Being the victim of a cyberattack can also make a company vulnerable to legal action. This is especially true in the age of data privacy laws like the EU’s General Data Protection Regulation (GDPR) and the California Consumer Privacy Act (CCPA). These laws open companies up to big fines and potential lawsuits if they don’t do their due diligence in protecting consumer data and alerting customers to data breaches in a timely manner.
Fortunately, organizations aren’t defenseless. Businesses often use detection tools and processes to spot, monitor and prevent fraud. This might include both software and dedicated personnel – sometimes called risk managers or payment specialists – to keep their systems safe around the clock.
Experts say that there is no silver bullet to prevent payment fraud. Instead, the cybersecurity best practices they recommend are continuous awareness, vigilance and planning. A recent study found poor access management, otherwise known as giving employees too much information, was the leading source of hacks into corporations. This means businesses can start by implementing strict internal controls to ensure their own personnel are doing everything possible to keep customer data secure.

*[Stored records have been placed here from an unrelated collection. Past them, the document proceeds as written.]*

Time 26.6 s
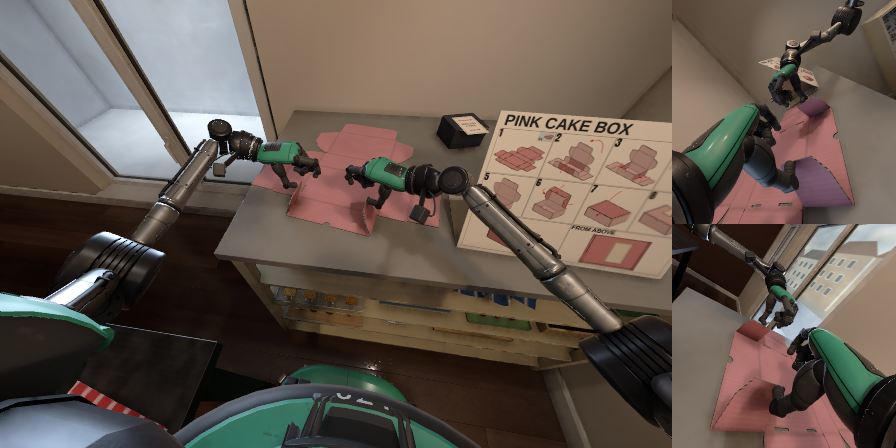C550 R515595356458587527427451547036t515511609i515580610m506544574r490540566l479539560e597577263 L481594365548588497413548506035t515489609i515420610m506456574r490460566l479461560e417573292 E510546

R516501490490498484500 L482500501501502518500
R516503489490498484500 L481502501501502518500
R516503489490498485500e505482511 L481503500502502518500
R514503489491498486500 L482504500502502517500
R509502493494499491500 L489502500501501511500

“It is incredibly important to remember that human error is your biggest security threat, regardless of the size of your organization,” Shchengel said. “This can look like people falling for a phishing email, or a trusted colleague using the company credit card for personal purchases but going unnoticed due to lazy security checks.”
There are several other ways that small businesses can avoid payment fraud and secure customer data too, including the following:
There are some services and tools that can help small businesses defend themselves against data breaches and malware that can lead to payment fraud. Choosing the right partners and vendors is as critical as establishing comprehensive internal cybersecurity policies. Here’s a look at some of the tools and partners that can help.

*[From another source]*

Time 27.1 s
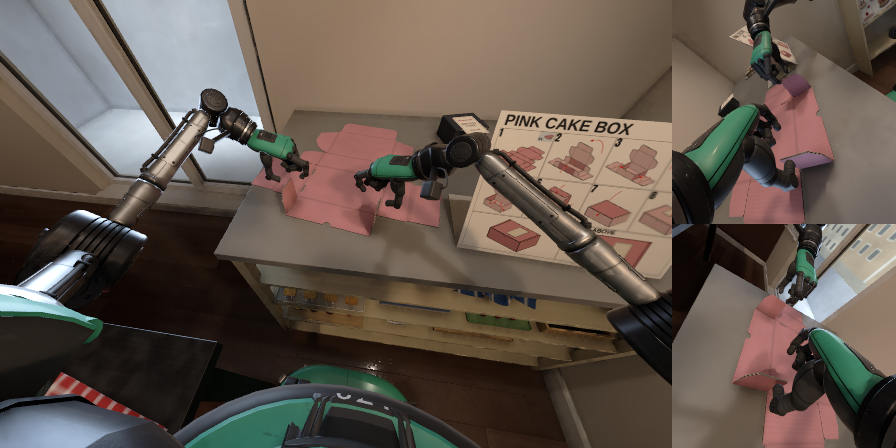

Many small business owners don’t have in-depth IT knowledge, nor do they have the budgets to hire an in-house staff to manage all their tech. That’s where managed service providers (MSPs) come in. MSPs specialize in all things IT, including monitoring vulnerabilities, mitigating threats, and responding to data breaches and other cyberattacks. These companies offer small businesses a way to outsource their IT management so that their networks are defended without requiring a lot of institutional knowledge or the expensive proposition of building a full IT department.
Payment fraud often targets customer payment information at the point of payment. That means working with a highly secure, proactive credit card service provider can help reduce the risk that your customers fall victim to payment fraud.
The best credit card processors will prioritize security as part of their standard services. In our Chase Payment Solutions review, we found the company to be the best for ecommerce businesses thanks in part to its security measures when it comes to online transactions.
Much like credit card processors, the best point of sale (POS) system providers can help thwart payment fraud before it occurs. POS systems generally integrate closely with payment processors, and they’re also used to record and store payment information.This means guaranteeing data security in your POS system is an absolute must. We found in our review of Lightspeed that the provider was a great choice for all retail operations, including e-commerce stores, which are particularly susceptible to payment fraud.
For small businesses, the fight against payment fraud is a never-ending process. To protect themselves and their customers’ data, entrepreneurs must invest in technology and personnel capable of dealing with the risks involved. That typically begins with internal cybersecurity policies and a plan for how the company will respond in the event of a breach, but it also includes a company’s software providers and supply chain partners.